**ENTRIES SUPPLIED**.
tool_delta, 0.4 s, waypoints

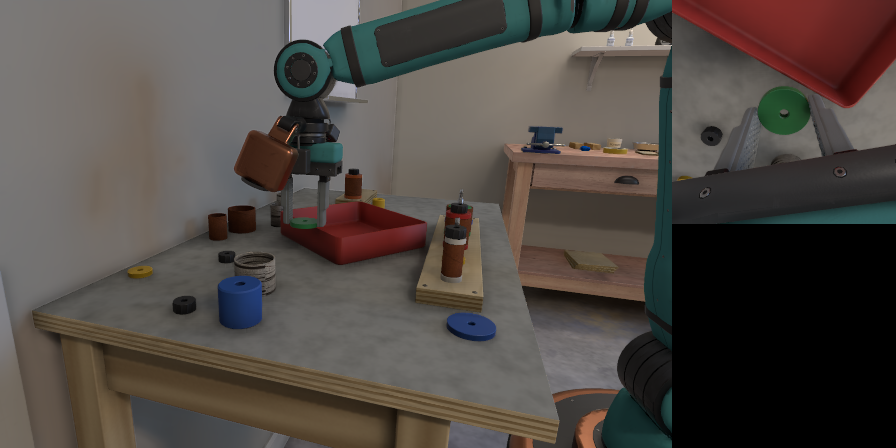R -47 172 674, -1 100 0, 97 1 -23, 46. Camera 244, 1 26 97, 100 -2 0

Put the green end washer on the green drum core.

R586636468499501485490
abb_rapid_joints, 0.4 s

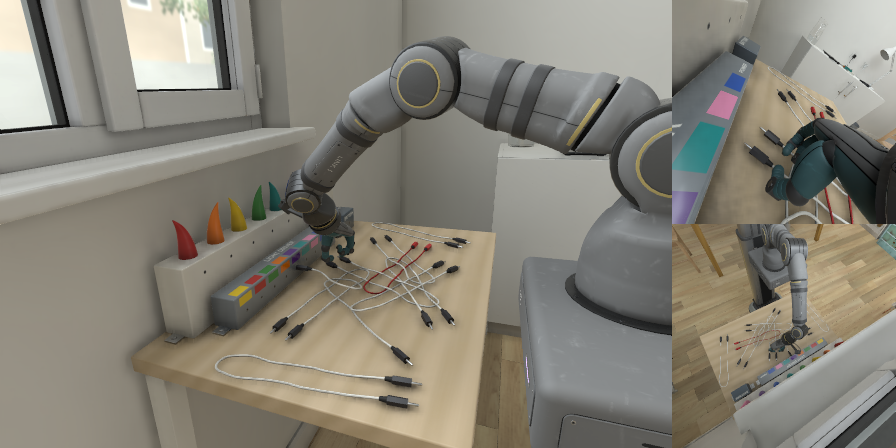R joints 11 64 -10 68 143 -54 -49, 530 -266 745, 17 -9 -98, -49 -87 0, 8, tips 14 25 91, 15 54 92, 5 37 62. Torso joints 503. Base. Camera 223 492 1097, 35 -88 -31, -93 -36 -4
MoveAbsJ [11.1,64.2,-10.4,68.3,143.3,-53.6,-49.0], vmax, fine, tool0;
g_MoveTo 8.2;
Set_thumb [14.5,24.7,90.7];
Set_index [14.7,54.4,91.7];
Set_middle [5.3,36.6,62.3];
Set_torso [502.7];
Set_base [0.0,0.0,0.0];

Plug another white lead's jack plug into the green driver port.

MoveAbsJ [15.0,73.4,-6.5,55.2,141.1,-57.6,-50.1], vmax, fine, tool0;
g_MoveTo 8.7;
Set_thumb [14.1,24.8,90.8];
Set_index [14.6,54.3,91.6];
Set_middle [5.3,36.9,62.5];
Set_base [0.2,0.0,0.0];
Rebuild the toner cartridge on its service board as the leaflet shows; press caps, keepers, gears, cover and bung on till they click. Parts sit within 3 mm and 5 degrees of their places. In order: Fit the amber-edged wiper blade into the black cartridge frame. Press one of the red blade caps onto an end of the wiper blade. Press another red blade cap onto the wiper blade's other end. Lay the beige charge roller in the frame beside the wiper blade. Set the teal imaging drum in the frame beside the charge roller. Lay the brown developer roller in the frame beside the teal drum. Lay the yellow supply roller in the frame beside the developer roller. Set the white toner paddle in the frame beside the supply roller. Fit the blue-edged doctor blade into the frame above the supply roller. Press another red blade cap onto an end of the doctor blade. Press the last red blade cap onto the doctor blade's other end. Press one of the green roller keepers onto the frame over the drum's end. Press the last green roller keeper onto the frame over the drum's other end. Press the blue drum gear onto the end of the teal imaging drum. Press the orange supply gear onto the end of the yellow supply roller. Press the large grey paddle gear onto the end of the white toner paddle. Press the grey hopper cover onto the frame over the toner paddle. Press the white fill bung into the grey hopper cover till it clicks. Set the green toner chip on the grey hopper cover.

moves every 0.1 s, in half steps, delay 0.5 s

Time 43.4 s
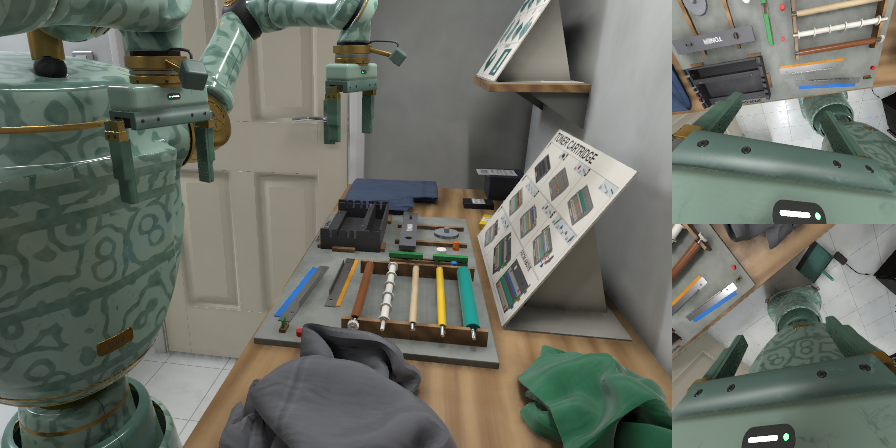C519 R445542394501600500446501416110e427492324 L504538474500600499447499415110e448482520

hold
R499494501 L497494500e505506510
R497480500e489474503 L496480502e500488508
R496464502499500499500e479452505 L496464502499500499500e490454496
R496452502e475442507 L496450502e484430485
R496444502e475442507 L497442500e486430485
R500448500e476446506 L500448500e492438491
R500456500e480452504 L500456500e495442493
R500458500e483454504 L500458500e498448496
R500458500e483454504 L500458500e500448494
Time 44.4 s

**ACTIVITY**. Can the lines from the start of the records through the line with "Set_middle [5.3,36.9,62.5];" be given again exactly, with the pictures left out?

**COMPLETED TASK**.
tool_delta, 0.4 s, waypoints

R -47 172 674, -1 100 0, 97 1 -23, 46. Camera 244, 1 26 97, 100 -2 0

Put the green end washer on the green drum core.

R586636468499501485490
abb_rapid_joints, 0.4 s

R joints 11 64 -10 68 143 -54 -49, 530 -266 745, 17 -9 -98, -49 -87 0, 8, tips 14 25 91, 15 54 92, 5 37 62. Torso joints 503. Base. Camera 223 492 1097, 35 -88 -31, -93 -36 -4
MoveAbsJ [11.1,64.2,-10.4,68.3,143.3,-53.6,-49.0], vmax, fine, tool0;
g_MoveTo 8.2;
Set_thumb [14.5,24.7,90.7];
Set_index [14.7,54.4,91.7];
Set_middle [5.3,36.6,62.3];
Set_torso [502.7];
Set_base [0.0,0.0,0.0];

Plug another white lead's jack plug into the green driver port.

MoveAbsJ [15.0,73.4,-6.5,55.2,141.1,-57.6,-50.1], vmax, fine, tool0;
g_MoveTo 8.7;
Set_thumb [14.1,24.8,90.8];
Set_index [14.6,54.3,91.6];
Set_middle [5.3,36.9,62.5];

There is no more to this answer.